This paper aims to understand the limits of the present HAR modern technologies implemented in UAVs and offer possible guidelines for integrating HAR into UAV-based applications. UAVs may fly indoors or outdoors under any lighting or environmental conditions and might take images from the air with any possible combination of the angle of depression and altitude. In this survey, we carry out a collection of empirical research studies to examine the capacity of some preferred approaches in recognizing specific human actions on images gathered by UAVs. The impacts caused by distances and angle of depression from the UAVs to the subjects are investigated to methodically examine the limits of existing HAR technologies when performed on UAVs [1].

The rest of this paper is arranged as follows: In section 2, a comparative study of UAV-based HAR methods is explained. Commonly used UAV-based HAR benchmark datasets are showed in section 3. In Section 4, the challenges and limitations and the suggested approaches are explained. Finally, in Section 5, the paper is concluded with a future works scope.

2. Comparative UAV-Based Har Methods

Human action recognition (HAR) is a dynamic and demanding field of computer vision and deep learning with applications in security, human fall detection, human-computer interaction, visual surveillance, healthcare, sports, and robotics. Furthermore, HAR can be related to behavior biometrics, which involves understanding approaches and their algorithms to identify a human uniquely based on their behavior signs. On the other hand, the combination of UAVs with other innovations like video-based abnormal movement detection, video streaming, and video-based unusual HAR can aid smart cities and risk-free living places. Recently, low cost and lightweight devices have made UAVs a good candidate for surveillance of human activities. UAV-based HAR methods play their part in finding the video segments that contain the chosen activities.

The general procedure of UAV-based HAR consists of three main stages. The first step is the acquisition of the input frames by using a UAV camera. Later, in the human classification stage, the detection of humans through the generated machine learning or deep learning models. Finally, the HAR model load to recognize human actions. Figure 1 shows the general process of UAV-based HAR.

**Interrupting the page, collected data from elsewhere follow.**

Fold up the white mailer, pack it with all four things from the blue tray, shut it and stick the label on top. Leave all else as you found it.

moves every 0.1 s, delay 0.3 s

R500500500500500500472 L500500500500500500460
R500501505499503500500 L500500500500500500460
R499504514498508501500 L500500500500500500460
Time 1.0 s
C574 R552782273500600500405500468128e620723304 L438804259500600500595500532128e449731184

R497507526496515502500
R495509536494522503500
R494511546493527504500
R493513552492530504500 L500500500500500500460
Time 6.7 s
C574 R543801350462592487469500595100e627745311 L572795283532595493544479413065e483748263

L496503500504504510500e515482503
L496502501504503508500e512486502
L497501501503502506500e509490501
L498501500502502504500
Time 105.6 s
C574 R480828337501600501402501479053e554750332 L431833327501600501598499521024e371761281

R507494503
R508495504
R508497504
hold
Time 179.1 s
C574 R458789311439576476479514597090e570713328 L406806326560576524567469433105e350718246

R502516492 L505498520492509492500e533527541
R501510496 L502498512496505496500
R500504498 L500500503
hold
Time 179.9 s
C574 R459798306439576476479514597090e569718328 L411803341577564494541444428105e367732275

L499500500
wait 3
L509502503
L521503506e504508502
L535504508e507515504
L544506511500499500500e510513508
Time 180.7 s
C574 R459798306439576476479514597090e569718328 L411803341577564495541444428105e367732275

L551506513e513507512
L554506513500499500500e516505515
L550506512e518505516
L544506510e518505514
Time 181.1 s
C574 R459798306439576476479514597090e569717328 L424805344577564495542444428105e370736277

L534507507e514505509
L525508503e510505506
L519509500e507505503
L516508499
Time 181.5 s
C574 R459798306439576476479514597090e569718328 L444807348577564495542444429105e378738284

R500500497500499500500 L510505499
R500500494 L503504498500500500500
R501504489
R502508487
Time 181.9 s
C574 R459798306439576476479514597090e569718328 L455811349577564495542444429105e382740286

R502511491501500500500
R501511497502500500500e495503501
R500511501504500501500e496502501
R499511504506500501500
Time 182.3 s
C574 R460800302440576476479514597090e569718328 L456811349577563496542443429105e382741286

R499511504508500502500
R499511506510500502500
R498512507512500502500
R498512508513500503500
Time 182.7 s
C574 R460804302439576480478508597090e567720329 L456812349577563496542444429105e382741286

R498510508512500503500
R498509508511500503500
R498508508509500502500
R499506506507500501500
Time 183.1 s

Figure 1. General procedure of UAV-based human action recognition methods

This section discusses the numerous methods adjusted for UAV-based HAR. Table 1 presents a comparison table showing for different methodologies.

Recently, a UAV-based HAR framework was suggested by Mliki et al. [7]. There has been an increasing rate of attention paid to training the generated activity recognition model utilizing multi-task learning. They used two phases, which are the offline phase and inference phase. The offline phase creates the human identification and human action models utilizing a pre-trained CNN. The inference phase enables the discovery of human beings and their actions via the generated models. In their paper, scene stabilizing preprocessing was used to establish the potential activity areas in the scene. Then, automatic extraction of spatial features was performed to create a human action model. The extraction, as well as the learning of these attributes, were accomplished by utilizing a pre-trained version. Mliki et al. utilized the GoogLeNet architecture, as it provides a great compromise amongst calculation time and also classification error rate. They observed that GoogLeNet integrates nine Inception modules that comprise convolutions by various sizes permitting the learning of features at various ranges. In addition, they keep in mind that the penultimate fully connected layer is exchanged via a pooling layer in the GoogLeNet architecture. This technique decreases the size of feature maps from (n×n×nc) to (1×1×nc); where nc is the size of the input feature mapping channel. For that reason, the overall number of parameters is minimized, which reduces the calculation time. To adjust the GoogLeNet Architecture to the action recognition system, they exchanged the softmax layer of the pre-trained model with an additional softmax layer. At the end of this stage, they got a CNN model that explains all human actions. A comparison performance for the HAR approach per test set regarding the precision rate on the UCF-ARG dataset is 56%.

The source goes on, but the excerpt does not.